Parent company Ferrovial set to muscle in on UK market with £1.5bn Heathrow East project
BAA has delayed picking contractors for more than £9.5bn of airport projects until March next year, it has emerged.
This is 10 months later than expected and, by then, the nine firms chasing work on the airport operator’s framework will have been bidding for places for more than a year. Firms in the running include Laing O’Rourke, Balfour Beatty and Spanish group Ferrovial, which owns BAA.
It is understood that the delay has been caused by a Civil Aviation Authority review into price controls at Heathrow and Gatwick.
Contractors have been told that the framework will not be appointed until the review is complete, but details of large individual projects are emerging.
It is understood that Laing O’Rourke and Ferrovial will share work on the £1.5bn Heathrow East building that is to replace Terminals 1 and 2 after Terminal 5 opens in March. This would be the first large project undertaken by the Spanish firm since it bought BAA in June last year.
Heathrow East was designed by Foster + Partners. Work is expected to start in 2009 and BAA hopes to open the first phase in time for the 2012 Olympics.

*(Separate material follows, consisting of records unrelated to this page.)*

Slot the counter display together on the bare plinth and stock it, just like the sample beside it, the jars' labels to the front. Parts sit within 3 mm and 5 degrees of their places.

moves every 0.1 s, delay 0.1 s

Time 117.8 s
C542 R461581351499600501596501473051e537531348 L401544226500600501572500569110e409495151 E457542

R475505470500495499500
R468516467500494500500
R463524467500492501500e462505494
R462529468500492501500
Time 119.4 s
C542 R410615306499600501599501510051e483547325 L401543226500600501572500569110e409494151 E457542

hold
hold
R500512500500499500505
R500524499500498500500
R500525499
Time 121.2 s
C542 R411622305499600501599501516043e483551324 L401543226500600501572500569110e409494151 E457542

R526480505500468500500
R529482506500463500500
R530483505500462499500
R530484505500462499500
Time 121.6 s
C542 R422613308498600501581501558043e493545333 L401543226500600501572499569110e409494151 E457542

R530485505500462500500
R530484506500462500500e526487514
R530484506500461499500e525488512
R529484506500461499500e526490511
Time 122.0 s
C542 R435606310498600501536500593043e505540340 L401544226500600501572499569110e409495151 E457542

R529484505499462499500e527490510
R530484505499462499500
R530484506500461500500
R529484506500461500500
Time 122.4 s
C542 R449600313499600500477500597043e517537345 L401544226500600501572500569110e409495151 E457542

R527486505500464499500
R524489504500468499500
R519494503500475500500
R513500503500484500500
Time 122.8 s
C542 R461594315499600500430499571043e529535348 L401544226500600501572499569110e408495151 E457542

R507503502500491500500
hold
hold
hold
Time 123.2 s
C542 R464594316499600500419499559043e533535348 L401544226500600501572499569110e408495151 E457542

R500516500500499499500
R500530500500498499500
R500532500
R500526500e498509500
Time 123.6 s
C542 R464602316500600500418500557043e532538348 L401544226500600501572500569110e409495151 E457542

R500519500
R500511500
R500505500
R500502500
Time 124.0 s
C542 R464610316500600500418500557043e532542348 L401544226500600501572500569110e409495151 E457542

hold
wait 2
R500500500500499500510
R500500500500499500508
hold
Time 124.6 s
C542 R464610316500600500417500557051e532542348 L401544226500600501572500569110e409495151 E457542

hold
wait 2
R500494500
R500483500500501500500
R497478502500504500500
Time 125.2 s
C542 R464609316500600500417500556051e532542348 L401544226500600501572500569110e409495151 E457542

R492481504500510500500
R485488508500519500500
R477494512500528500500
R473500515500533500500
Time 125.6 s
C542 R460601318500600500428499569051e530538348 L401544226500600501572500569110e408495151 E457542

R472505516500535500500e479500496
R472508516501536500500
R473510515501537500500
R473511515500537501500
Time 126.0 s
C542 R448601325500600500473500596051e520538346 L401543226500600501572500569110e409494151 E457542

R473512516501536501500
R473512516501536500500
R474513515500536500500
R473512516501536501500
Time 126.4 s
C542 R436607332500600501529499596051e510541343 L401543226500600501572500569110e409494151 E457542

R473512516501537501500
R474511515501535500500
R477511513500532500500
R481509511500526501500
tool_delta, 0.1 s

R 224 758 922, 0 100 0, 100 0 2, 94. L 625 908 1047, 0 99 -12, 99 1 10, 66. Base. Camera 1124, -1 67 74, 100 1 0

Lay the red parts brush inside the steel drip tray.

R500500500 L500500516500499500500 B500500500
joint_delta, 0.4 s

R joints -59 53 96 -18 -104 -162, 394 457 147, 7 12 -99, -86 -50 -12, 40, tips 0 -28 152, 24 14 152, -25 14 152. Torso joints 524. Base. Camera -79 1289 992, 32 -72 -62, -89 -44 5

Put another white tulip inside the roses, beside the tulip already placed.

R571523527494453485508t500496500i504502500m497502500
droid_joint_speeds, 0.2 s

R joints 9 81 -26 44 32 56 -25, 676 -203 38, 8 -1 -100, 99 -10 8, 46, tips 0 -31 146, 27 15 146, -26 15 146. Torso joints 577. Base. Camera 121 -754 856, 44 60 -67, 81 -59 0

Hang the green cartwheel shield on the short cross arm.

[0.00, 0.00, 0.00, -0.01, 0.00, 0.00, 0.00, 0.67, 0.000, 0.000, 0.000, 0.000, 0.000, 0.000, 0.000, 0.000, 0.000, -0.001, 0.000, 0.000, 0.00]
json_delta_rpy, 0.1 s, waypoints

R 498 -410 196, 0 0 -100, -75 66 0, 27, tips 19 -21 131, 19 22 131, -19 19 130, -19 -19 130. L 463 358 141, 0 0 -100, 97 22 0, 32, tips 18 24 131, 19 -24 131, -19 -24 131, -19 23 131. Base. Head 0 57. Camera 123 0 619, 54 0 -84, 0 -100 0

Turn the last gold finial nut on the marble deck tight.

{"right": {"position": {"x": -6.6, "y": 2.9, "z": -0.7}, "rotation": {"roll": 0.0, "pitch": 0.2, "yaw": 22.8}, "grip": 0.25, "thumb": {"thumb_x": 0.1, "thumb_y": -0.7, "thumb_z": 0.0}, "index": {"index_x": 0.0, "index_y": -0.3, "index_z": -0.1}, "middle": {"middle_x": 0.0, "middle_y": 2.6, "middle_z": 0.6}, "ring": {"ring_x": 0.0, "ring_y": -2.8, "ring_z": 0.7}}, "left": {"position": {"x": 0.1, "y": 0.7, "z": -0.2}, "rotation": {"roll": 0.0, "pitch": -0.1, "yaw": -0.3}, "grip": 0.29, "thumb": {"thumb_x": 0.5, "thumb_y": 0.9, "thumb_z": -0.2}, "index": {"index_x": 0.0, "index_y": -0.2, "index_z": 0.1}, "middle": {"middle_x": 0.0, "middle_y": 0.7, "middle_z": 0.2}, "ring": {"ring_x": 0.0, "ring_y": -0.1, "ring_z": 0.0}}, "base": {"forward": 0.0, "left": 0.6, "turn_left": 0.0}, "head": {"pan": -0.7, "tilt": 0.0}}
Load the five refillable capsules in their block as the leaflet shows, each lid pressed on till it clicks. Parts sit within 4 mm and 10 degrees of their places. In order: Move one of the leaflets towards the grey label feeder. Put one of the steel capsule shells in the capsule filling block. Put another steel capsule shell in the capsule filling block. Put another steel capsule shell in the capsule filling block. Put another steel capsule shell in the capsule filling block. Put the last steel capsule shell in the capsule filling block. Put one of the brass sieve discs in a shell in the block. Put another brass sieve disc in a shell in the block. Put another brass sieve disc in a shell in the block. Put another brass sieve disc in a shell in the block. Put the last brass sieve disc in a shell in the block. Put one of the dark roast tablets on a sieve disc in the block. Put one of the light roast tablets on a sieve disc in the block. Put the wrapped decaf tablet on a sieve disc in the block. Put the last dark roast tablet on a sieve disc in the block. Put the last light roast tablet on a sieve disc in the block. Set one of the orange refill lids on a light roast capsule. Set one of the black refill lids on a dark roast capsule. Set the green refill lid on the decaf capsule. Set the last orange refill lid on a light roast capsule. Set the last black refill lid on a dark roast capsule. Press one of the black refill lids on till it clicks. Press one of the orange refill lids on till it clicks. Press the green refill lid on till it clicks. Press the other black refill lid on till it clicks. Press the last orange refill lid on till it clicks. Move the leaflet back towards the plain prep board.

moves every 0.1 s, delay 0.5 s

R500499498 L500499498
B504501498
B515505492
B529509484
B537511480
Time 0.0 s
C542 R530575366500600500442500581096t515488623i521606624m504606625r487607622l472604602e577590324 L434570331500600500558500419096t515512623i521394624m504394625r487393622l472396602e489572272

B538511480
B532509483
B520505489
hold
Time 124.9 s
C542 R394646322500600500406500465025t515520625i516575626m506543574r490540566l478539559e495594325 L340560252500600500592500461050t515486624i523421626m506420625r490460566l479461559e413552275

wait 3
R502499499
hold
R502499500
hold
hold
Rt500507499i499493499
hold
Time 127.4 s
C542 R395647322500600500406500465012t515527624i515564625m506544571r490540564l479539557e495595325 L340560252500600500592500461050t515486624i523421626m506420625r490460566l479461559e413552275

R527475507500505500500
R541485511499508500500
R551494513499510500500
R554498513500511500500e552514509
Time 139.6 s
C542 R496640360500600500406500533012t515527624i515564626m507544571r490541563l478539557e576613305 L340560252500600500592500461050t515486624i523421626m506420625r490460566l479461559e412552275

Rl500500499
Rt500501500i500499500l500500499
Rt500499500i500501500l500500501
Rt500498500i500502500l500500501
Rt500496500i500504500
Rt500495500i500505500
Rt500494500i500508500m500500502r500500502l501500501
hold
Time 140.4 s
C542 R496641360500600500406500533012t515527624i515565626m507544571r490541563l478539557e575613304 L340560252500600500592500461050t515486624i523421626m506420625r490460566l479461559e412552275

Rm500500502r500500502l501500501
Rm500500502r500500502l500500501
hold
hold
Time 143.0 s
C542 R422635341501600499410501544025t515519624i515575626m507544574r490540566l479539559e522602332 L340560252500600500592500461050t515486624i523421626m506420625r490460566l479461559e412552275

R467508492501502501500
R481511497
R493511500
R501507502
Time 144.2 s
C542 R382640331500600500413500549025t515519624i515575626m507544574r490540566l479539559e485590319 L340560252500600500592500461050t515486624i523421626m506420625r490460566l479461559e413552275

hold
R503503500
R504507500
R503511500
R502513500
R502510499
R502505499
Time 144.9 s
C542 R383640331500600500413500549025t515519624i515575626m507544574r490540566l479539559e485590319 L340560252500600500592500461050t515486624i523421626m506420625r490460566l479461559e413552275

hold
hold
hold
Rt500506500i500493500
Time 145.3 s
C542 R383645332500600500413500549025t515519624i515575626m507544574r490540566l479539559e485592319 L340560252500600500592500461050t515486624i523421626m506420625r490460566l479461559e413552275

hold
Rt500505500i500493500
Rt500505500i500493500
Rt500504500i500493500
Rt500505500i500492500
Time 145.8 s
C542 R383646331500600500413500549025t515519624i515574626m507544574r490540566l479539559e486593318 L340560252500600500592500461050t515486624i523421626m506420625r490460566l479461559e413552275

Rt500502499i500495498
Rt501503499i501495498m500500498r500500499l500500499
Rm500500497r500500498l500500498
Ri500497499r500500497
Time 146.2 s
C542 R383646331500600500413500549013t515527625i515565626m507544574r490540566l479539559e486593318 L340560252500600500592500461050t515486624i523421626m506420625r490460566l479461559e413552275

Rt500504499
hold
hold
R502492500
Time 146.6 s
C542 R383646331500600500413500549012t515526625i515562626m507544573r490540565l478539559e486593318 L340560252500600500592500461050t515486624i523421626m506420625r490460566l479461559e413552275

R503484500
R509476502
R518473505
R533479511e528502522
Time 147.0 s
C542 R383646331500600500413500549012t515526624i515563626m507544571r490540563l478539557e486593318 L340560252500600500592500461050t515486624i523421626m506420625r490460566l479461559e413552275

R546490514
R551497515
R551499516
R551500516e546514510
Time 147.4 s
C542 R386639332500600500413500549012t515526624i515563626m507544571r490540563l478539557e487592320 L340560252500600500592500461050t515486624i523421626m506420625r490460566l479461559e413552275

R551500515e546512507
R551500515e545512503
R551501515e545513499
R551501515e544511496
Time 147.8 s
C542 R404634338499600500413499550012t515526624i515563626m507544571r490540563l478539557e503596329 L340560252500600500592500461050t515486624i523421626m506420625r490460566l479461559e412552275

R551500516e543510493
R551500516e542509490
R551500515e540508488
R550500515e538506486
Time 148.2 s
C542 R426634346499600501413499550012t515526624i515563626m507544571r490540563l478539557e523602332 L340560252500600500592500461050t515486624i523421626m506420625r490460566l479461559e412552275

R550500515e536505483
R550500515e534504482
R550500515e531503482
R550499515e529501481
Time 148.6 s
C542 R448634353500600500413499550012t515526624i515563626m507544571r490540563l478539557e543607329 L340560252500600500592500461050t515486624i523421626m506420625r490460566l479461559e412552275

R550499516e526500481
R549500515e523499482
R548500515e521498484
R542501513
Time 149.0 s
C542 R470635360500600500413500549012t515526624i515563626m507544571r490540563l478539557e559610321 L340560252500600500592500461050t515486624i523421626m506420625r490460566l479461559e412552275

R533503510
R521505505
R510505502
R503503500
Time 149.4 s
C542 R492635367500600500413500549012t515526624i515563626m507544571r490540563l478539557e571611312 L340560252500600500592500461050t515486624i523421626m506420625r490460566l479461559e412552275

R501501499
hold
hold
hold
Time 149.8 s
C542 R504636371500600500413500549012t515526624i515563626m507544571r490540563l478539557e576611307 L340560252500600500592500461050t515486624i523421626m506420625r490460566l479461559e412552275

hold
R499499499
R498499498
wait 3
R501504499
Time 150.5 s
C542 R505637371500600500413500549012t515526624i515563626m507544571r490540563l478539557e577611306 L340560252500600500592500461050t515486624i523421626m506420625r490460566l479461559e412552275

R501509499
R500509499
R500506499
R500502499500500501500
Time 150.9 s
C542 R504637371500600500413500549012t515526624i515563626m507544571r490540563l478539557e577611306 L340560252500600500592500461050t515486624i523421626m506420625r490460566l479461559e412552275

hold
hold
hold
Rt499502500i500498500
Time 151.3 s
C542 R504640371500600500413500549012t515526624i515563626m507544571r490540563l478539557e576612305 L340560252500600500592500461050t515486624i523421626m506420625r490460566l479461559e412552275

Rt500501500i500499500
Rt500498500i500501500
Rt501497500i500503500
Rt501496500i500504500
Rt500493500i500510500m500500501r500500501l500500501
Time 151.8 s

It is also believed that Balfour Beatty will build the £400m Midfield Pier that will connect Heathrow East to the rest of the airport.
Carillion announced last week that it had won a £300m contract to build the Terminal 5 satellite building, T5c.
A source close to the bidding process said: “BAA won’t make formal announcements, but more projects will be handed out before the end of the year.”
BAA first invited the contractors to bid to join its “complex projects framework” in January.
It was thought that BAA would announce the framework in May and, more recently, in November.
The nine contractors are Laing O’Rourke, Ferrovial, Carillion, Balfour Beatty, Skanska, Taylor Woodrow, Costain, Morgan Ashurst and Mace. All nine are expected to be on the framework, but will be awarded varying degrees of work. It is understood that the bulk will go to Laing O’Rourke, Ferrovial and Carillion.